A 7-year-old female was brought to ENT out-patient department with right-sided parotid swelling of 1-year duration. Initially, the swelling was small in size that gradually and painlessly increased up to its present size [Figure 1]. Patient had no other complaints. There was no significant family history.

Figure 1.

Figure 1

Female patient with right parotid swelling (preoperative)

On clinical examination, the swelling was 10 cm × 9 cm × 7 cm in size, firm in consistency, had bosselated appearance, was mobile horizontally and vertically and the skin over the swelling was mobile. A clinical diagnosis of parotid tumor was made. Cytology was advised, and it came out to be a benign parotid tumor. Since the mass was large in size and patient was a child, a computed tomography (CT) scan was advised. CT scan suggested a well-defined, lobulated, homogenous, mildly enhancing soft tissue lesion with loss of interface with the masseter muscle and multiple small lymph nodes [Figure 2]. Rest of the routine blood and radiological investigations were normal. A provisional diagnosis of pleomorphic adenoma was made, and superficial parotidectomy planned [Figure 3]. Peroperatively, the facial nerve trunk was found deeper and inferior due to pushing effect of the tumor. However, on further anterior dissection the tumor was found to originate from the buccal and zygomatic branches of the facial nerve. The mass was removed successfully with careful dissection. An adjacent lymph node was also removed for histopathological examination. The patient had postoperative (after 3 months of surgery) facial weakness of grade three (House Brackmann classification)[2] [Figure 4].

Figure 2.

Figure 2

Computed Tomography scan showing the parotid mass

Figure 3.

Figure 3

Line of incision of the planned surgery

Figure 4.

Figure 4

Postoperative photograph showing facial weakness

The gross appearance of the tumor was like a brain tissue [Figure 5] and histopathologically, it was confirmed to be an intraparotid shwannoma, showing Antoni type A and B cells [Figure 6]. The lymph node showed reactive changes.

Figure 5.

Figure 5

Resected tumor resembling brain tissue

Figure 6.

Figure 6

Histopathological slide showing salivary and nervous tissue

DISCUSSION

Among 802 parotid tumors reported Eneroth and Hamberger[3] could demonstrate two cases with neurogenic origin and in a review of 700 parotidectomies Nussbaum et al.[4] found only one case of neurilemma of the facial nerve. The intraparotid facial nerve shwanommas are mostly (75%) asymptomatic.[5] The tumor grows eccentrically pushing the nerve fibers away as observed in the present case. The ability of the parotid to accommodate the expanding tumor results in facial nerve palsy in only 20-27% of cases.[6] In some cases, radiology may provide preoperative information about Facial nerve schwannoma but in many cases it mimics pleomorphic adenoma.[7] The CT scan although not the preferred method of imaging shows a smooth and sharply defined mass in the parotid. Fine-needle aspiration cytology is also unreliable for diagnosing these lesions as in most cases results are inconclusive or suggest a pleomorphic adenoma.[8] The diagnosis is, therefore, generally made peroperatively when the surgeon finds difficulty in identifying the facial nerve.

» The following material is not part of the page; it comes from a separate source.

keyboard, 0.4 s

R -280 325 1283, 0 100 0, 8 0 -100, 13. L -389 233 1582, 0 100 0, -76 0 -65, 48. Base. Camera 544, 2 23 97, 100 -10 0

In our case, the size of the tumor was quite big and could have complicated into facial nerve palsy very soon. Moreover, the patient's preference to get the tumor operated was the main indication for a surgical intervention.

CONCLUSION

Any parotid mass in children should be viewed with suspicion and adequately investigated before any intervention is planned. Intraparotid schwannoma should be suspected if the facial nerve cannot be found intraoperatively, if the tumor is intimately associated with the facial nerve and if the gross appearance of the tumor is like that of a brain tissue. In cases where schwannoma is suspected, biopsy is recommended while complete resection is postponed to obtain imaging studies to evaluate the extent of disease and to discuss possible outcomes with the patient.

Footnotes

Source of Support: Nil.

Conflict of Interest: None declared.